1968年アメリカ軍嘉手納基地での戦闘機墜落爆発事故を転機として警察を辞め、写真家を志して上京。東京写真専門学院に入学。1971年同校を卒業するにあたり、それまで沖縄で撮影してきたさまざまな日常的光景のスナップショットによる個展「生れ島・沖縄」(ニコンサロン、東京)を開催。沖縄がアメリカ統治下から日本へ返還された1972年、同展の出品作を中心にまとめた写真集『生れ島・沖縄』を上梓。同年北海道・稚内(わっかない)から南へ日本列島縦断の撮影行を行い、その報告「沖縄から本土を見る」を『カメラ毎日』誌1973年3月号に発表する。
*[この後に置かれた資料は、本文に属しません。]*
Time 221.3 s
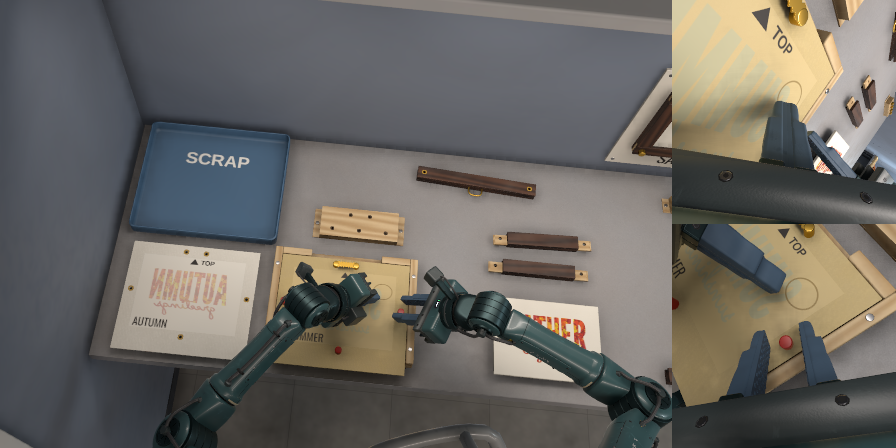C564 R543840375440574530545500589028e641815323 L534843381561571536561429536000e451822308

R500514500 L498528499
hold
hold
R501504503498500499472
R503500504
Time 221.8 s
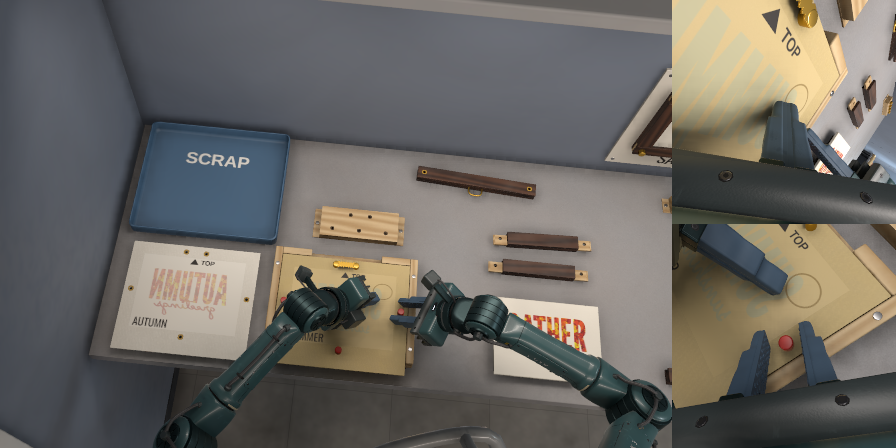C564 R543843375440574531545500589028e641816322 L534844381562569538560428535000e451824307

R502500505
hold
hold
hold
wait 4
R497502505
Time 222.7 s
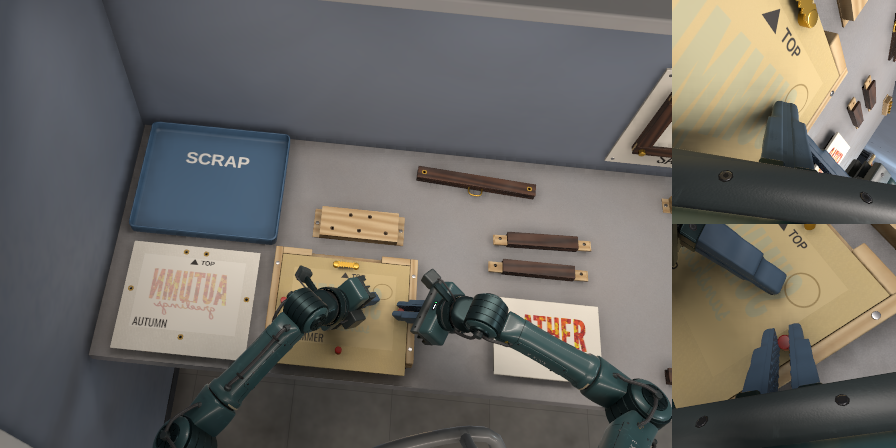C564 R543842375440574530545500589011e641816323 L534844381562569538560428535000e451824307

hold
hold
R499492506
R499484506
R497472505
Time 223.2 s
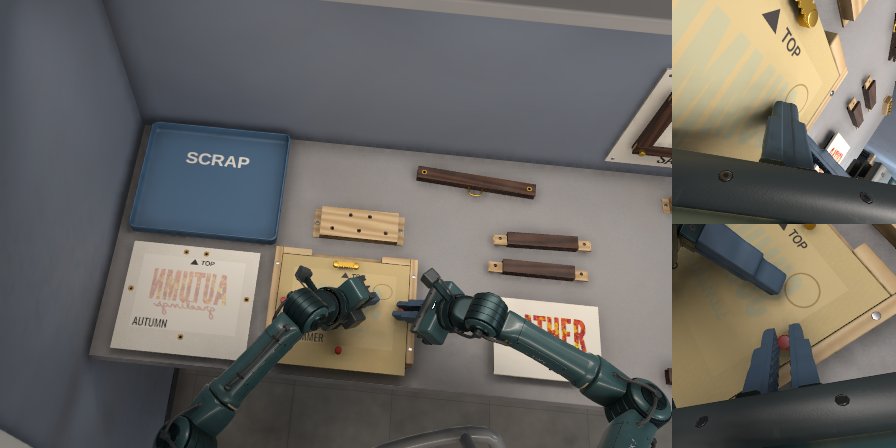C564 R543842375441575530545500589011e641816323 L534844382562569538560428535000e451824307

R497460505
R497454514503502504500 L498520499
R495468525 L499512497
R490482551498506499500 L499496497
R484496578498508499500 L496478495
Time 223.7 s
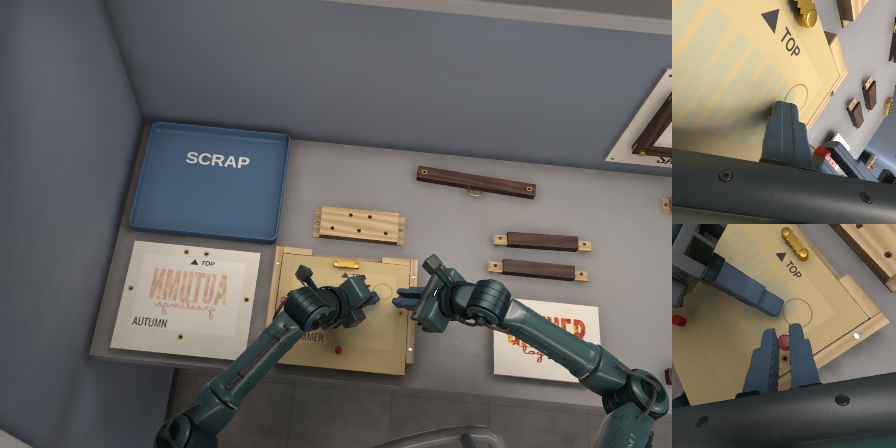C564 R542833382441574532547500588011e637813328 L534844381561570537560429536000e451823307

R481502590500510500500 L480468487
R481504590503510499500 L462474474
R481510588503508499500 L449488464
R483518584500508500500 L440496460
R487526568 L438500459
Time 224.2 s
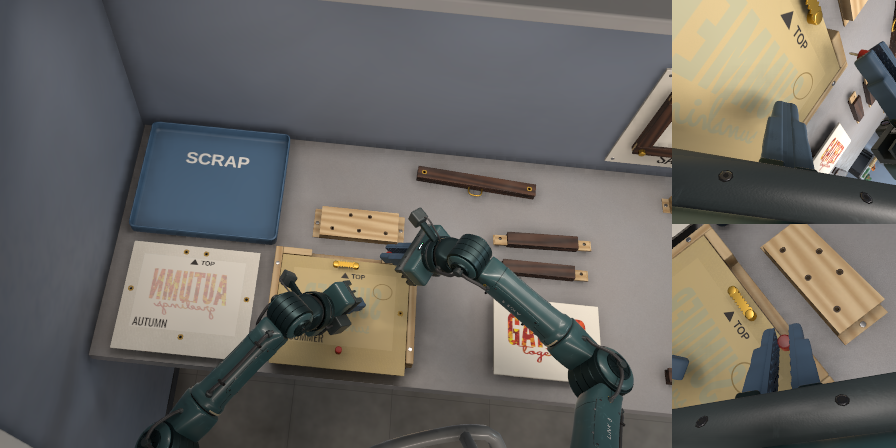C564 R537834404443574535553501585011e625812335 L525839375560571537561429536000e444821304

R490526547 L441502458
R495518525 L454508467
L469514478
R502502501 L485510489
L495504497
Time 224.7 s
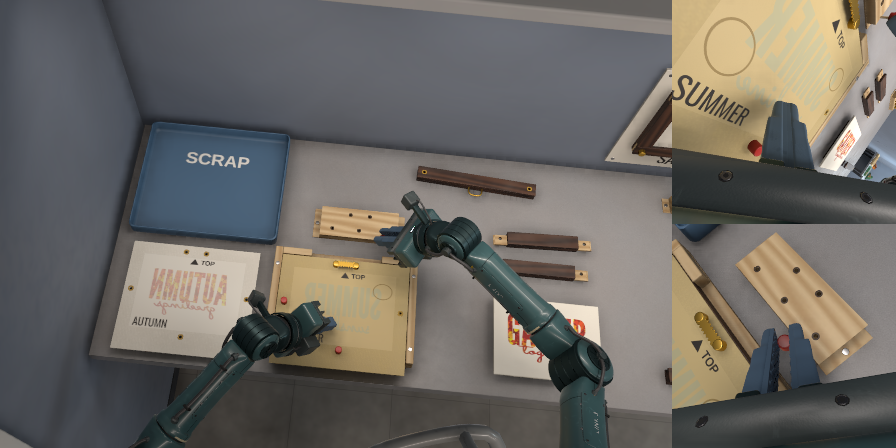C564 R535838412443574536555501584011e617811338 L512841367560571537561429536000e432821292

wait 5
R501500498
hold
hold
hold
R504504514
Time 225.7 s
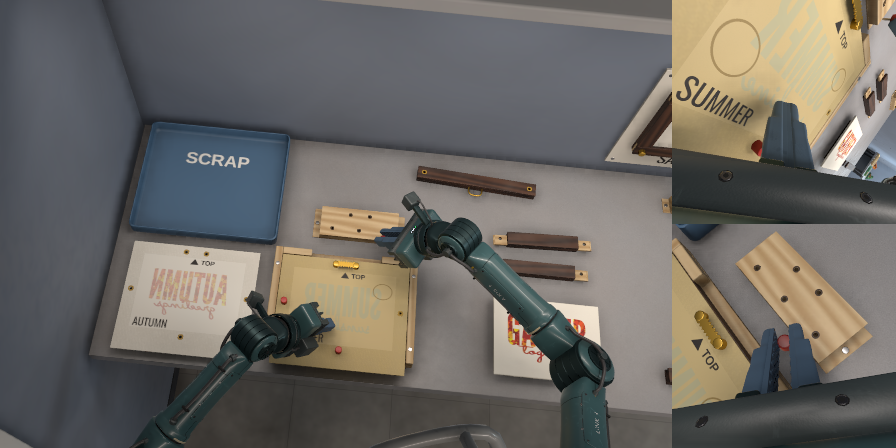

1973年民俗学者谷川健一(1921―2013)に同行し、宮古島狩俣(かりまた)の祖神祭「ウヤガン」(森に数日間こもって祖霊神と一体化した巫女(みこ)たちが現世の集落に現れ村人たちを寿(ことほ)ぐ、旧暦10月から12月にかけて行われる祭)を撮影。以来、ライフワークとして、琉球弧に受け継がれる祭祀世界の記録撮影に取り組むようになる。とくに1975年からは、久高(くだか)島のすべての祭祀・民俗儀礼を25年間にわたり継続して取材。1976年、島々の祭祀を主体として担う女たちの姿をとらえたフォト・ルポルタージュ「おんな・神・まつり」で『太陽』賞受賞。1978年、久高島の聖地「クボー御獄(うたき)」で12年に一度行われる神女就任儀礼「イザイホー」を記録撮影する(この後、島の過疎化により神職継承者がいなくなりイザイホーの儀礼は途絶する)。1979年、写真集『神々の島――沖縄久高島のまつり』(共著)を上梓。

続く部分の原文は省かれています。